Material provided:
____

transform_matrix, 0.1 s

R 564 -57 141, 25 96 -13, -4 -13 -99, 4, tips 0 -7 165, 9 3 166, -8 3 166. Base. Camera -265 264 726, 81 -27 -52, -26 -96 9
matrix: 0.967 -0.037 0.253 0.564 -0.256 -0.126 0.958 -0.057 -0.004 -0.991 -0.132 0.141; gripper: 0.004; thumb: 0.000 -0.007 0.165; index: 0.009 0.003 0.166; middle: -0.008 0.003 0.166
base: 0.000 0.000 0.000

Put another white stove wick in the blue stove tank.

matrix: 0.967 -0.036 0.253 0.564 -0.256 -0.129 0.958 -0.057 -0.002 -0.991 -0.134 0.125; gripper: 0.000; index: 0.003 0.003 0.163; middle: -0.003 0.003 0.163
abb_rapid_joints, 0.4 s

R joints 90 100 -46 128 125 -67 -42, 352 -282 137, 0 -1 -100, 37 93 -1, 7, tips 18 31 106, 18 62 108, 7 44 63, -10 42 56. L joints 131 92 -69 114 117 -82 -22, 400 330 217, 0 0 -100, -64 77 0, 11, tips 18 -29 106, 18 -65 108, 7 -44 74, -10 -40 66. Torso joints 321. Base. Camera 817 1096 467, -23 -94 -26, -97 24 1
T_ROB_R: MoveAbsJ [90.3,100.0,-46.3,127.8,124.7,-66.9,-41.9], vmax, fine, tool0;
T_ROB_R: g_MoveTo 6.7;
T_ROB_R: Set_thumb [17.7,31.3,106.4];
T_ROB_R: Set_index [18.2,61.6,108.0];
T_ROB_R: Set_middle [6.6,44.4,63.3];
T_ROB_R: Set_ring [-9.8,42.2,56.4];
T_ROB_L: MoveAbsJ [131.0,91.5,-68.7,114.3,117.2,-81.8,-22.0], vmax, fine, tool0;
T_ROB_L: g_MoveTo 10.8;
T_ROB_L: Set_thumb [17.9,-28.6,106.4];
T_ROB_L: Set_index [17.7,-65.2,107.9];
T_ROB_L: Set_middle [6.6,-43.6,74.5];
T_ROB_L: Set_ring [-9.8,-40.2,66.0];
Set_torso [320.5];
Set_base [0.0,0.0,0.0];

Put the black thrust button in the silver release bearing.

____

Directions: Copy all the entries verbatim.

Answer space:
transform_matrix, 0.1 s

R 564 -57 141, 25 96 -13, -4 -13 -99, 4, tips 0 -7 165, 9 3 166, -8 3 166. Base. Camera -265 264 726, 81 -27 -52, -26 -96 9
matrix: 0.967 -0.037 0.253 0.564 -0.256 -0.126 0.958 -0.057 -0.004 -0.991 -0.132 0.141; gripper: 0.004; thumb: 0.000 -0.007 0.165; index: 0.009 0.003 0.166; middle: -0.008 0.003 0.166
base: 0.000 0.000 0.000

Put another white stove wick in the blue stove tank.

matrix: 0.967 -0.036 0.253 0.564 -0.256 -0.129 0.958 -0.057 -0.002 -0.991 -0.134 0.125; gripper: 0.000; index: 0.003 0.003 0.163; middle: -0.003 0.003 0.163
abb_rapid_joints, 0.4 s

R joints 90 100 -46 128 125 -67 -42, 352 -282 137, 0 -1 -100, 37 93 -1, 7, tips 18 31 106, 18 62 108, 7 44 63, -10 42 56. L joints 131 92 -69 114 117 -82 -22, 400 330 217, 0 0 -100, -64 77 0, 11, tips 18 -29 106, 18 -65 108, 7 -44 74, -10 -40 66. Torso joints 321. Base. Camera 817 1096 467, -23 -94 -26, -97 24 1
T_ROB_R: MoveAbsJ [90.3,100.0,-46.3,127.8,124.7,-66.9,-41.9], vmax, fine, tool0;
T_ROB_R: g_MoveTo 6.7;
T_ROB_R: Set_thumb [17.7,31.3,106.4];
T_ROB_R: Set_index [18.2,61.6,108.0];
T_ROB_R: Set_middle [6.6,44.4,63.3];
T_ROB_R: Set_ring [-9.8,42.2,56.4];
T_ROB_L: MoveAbsJ [131.0,91.5,-68.7,114.3,117.2,-81.8,-22.0], vmax, fine, tool0;
T_ROB_L: g_MoveTo 10.8;
T_ROB_L: Set_thumb [17.9,-28.6,106.4];
T_ROB_L: Set_index [17.7,-65.2,107.9];
T_ROB_L: Set_middle [6.6,-43.6,74.5];
T_ROB_L: Set_ring [-9.8,-40.2,66.0];
Set_torso [320.5];
Set_base [0.0,0.0,0.0];

Put the black thrust button in the silver release bearing.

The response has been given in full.